Lo que reviste de poder los recuerdos de la infancia es la parte de misterio que hay en ellos. Los sucesos y los personajes del pasado parecen tener un doble fondo; creíamos conocerlos, pero, pasados los años, nos damos cuenta de que nos equivocábamos. Lo que parecía sencillo se rodea de sombras y secretos. En cambio, lo que entonces nos intrigaba queda reducido a pequeñas historias de herencias o adulterios, Así, la ignorancia y el atolondramiento del niño crean un mundo en parte transparente, pero en buena parte opaco. Tal vez por eso perdura en la memoria con colores tan vivos. «El conjuro», p. 275

Han pasado ya más de diez años del redescubrimiento de Irène Némirovsky (Kiev, 1903 – Auschwitz, 1942). Fue en 2004, cuando vio la luz Suite francesa, la novela inacabada que sus hijas conservaron en una maleta. Esta obra recibió el Prix Renaudot, pero, por encima del premio, se reconstituyó a una autora por aquel entonces olvidada, aunque en su momento, en el periodo de entreguerras, gozó de prestigio en Francia. Su trágica muerte, en el campo de concentración de Auschwitz a los treinta y nueve años, sin duda acrecentó el fenómeno; y también su vida, marcada por la huida de su tierra natal como consecuencia de la Revolución rusa, que la llevó a establecerse en Francia junto a su familia cuando aún era muy joven. Con todo, títulos como la mencionada Suite francesa o los que se han ido recuperando después (El baile, El ardor de la sangre, Los perros y los lobos...) confirmaron que Némirovsky no solo es una historia impactante, sino, y ante todo, una escritora fundamental de la primera mitad del siglo XX. La combinación de sus raíces rusas judías con su educación francesa, además, hace de ella una voz singular, una narradora del alma rusa en lengua francesa.
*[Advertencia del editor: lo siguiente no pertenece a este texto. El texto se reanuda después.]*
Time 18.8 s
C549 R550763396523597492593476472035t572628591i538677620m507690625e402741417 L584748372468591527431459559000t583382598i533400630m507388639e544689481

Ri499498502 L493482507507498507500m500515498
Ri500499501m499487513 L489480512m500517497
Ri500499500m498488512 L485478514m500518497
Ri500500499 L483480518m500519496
Han pasado más de diez años, sí, y durante este tiempo se ha traducido al castellano una decena de novelas (Némirovsky fue una escritora precoz y prolífica, por lo que, a pesar de su temprana muerte, dejó un importante corpus literario). Faltaban por traducir los relatos, que al fin han llegado este año: el volumen Domingo, que recoge cuentos publicados en diversos periódicos entre 1934 y 1942. A estas alturas, se podría desconfiar de esta publicación, se podría sospechar que, si no se publicó antes, tal vez no valga la pena, tal vez sea el enésimo intento de exprimir el fenómeno, de estirar y estirar el chicle. No: es un libro realmente bueno. Quienes hayan leído a la autora seguro que no se sorprenden por esta afirmación tan rotunda, porque Némirovsky era una gran admiradora del maestro del género, Chéjov, de quien incluso escribió una biografía (Vida de Chéjov). Domina la novela breve, así que era de esperar que también bordara los relatos. Si esta compilación no se tradujo antes, quizá habría que buscar las causas en el escaso interés que, por desgracia, suelen despertar los cuentos en los lectores (por mucho que el Nobel a Alice Munro o el éxito de Lucia Berlin los hayan reavivado).
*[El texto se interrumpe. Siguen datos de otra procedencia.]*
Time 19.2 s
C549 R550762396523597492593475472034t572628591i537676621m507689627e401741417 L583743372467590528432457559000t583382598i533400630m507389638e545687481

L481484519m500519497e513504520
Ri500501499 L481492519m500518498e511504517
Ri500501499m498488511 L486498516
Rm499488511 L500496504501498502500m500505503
Basta de prolegómenos. Domingo comprende quince textos; una muestra exhaustiva de su talento y de sus motivos. En general, se pueden clasificar en tres o cuatro bloques temáticos, relacionados con sus etapas vitales: la Revolución rusa, que condujo al clan Némirovsky a refugiarse una temporada en Finlandia, antes de afincarse en Francia; el costumbrismo de la burguesía en París y alrededores, con su existencia relajada, sus amores y sus desavenencias familiares; y, por último, el advenimiento de la Segunda Guerra Mundial. El primer bloque, la etapa de transición de los refugiados rusos en Finlandia, va en sintonía con sus novelas Nieve en otoño y El vino de la soledad, de fuerte componente autobiográfico. No hay muchos cuentos sobre este asunto, pero son de los más memorables por esa sensación de estar al límite, de desasosiego: «Aíno» y «Los vapores del vino», que cuentan dos partes (o, mejor, dos perspectivas y momentos) de una misma historia, son dos piezas magníficas. Siguiendo los movimientos de una muchacha, Némirovsky plasma la existencia de los fineses que, mientras sirven a los rusos acomodados, se enfrentan a sus propios problemas en casa. Miedo, desconfianza, el peligro al acecho; emociones propias de tiempos de incertidumbre.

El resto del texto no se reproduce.